This article appeared in the January 16, 2014 issue of The Chronicle of Philanthropy.
Nonprofit experts are confident the charitable tax deduction will emerge unscathed from the current session of Congress, but they are less certain how lawmakers will deal with several tax breaks for charities that expired at the end of 2013.
President Obama has long pressed to limit the tax savings wealthy people can get for itemized deductions, including for charitable gifts, and he will likely reprise such an approach in his proposed budget next month. Solitary changes in tax policy, however, stand little chance of success unless they are cobbled together with other tax items. Putting together a large tax bill, budget experts say, will be difficult before the midterm elections in November.
A New Chairman
A forthcoming leadership switch in Congress could make any changes in the charitable tax deduction even more remote.
Sen. Max Baucus, Democrat of Montana and chairman of the Senate Finance Committee, which writes tax bills, will leave Washington to serve as ambassador to China pending expected approval by the Senate. His likely replacement, Sen. Ron Wyden, Democrat of Oregon, is a vocal supporter of the charitable deduction.
Many observers predict Mr. Wyden will work at a more measured pace than Mr. Baucus, who was eager to pass a broad tax overhaul before his planned retirement from Congress at the end of the year.
“There’s zero percent chance any significant tax reform will happen this year,” says Andrew Schulz, executive vice president of Foundation Source, a group that advises private foundations.
“I don’t see it happening,” says Candy Hill, who leads public-policy advocacy at Catholic Charities USA.
The long odds of a tax overhaul have prompted Catholic Charities to focus on pressing for increases in federal anti-poverty spending while it remains in a “monitoring position” on the charitable deduction, Ms. Hill says.
Similarly, when more than 1,000 United Way leaders gather in Washington in May for their annual conference, they will be “vigilant” in discussions with lawmakers about maintaining the deduction if the issue is up for consideration, says Steve Taylor, senior vice president for public policy at United Way Worldwide. But he says a host of other nontax items—including spending levels for Head Start, K-12 education, and federal job training—will top the groups’ Washington agenda.
The same factors that will likely protect the charitable tax deduction will make it difficult for nonprofits to see action on other tax priorities.
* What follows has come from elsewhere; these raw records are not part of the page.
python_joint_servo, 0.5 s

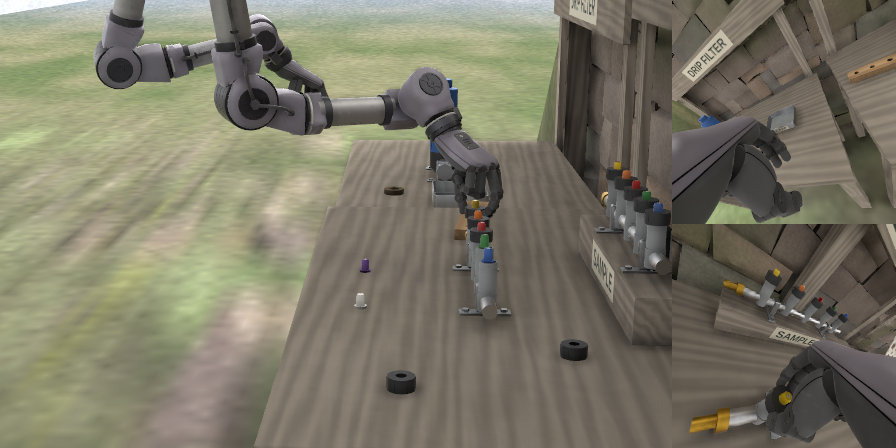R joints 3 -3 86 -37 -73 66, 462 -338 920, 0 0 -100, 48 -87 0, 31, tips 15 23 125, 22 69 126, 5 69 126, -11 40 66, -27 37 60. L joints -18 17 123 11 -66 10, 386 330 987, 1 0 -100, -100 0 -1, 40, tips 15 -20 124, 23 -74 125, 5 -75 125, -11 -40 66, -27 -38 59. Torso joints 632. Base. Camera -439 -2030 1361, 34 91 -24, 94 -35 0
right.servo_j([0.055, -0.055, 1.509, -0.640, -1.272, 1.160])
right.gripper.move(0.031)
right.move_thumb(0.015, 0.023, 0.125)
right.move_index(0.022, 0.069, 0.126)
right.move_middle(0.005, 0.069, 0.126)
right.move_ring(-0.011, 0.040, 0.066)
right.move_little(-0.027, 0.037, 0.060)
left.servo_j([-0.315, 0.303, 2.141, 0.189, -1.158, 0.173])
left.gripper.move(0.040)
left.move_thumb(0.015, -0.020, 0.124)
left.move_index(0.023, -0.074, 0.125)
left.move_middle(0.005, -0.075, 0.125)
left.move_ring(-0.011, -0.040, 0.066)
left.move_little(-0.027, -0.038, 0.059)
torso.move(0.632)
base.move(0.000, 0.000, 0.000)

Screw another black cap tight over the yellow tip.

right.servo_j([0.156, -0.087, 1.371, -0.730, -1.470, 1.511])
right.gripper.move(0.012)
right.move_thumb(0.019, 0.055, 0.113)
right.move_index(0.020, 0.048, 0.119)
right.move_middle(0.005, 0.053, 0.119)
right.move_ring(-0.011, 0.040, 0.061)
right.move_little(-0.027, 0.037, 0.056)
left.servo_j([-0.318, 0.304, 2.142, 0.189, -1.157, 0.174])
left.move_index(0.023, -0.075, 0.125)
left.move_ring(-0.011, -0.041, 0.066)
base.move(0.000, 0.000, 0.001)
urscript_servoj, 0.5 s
One of those is a set of about 55 temporary tax benefits, including several that benefit nonprofits, that expired at the end of 2013. Congress has regularly passed legislation to extend the temporary tax breaks, known as “extenders,” but it has sometimes done so late in the year and provided the benefits retroactively.
The tax breaks include a measure that allows older people to exclude from their taxable income donations made to charities directly from their individual retirement accounts, incentives for restaurants to donate excess food to charities, and tax deductions for property donations made to benefit land-conservation efforts.
Because the expired tax breaks benefit a wide range of groups, the United Way’s Mr. Taylor believes Congress will once again extend them. To do so, he says, lawmakers will need to keep them grouped together to attract the broadest base of support and attach them to a larger “must pass” bill that Congress urgently wants to enact.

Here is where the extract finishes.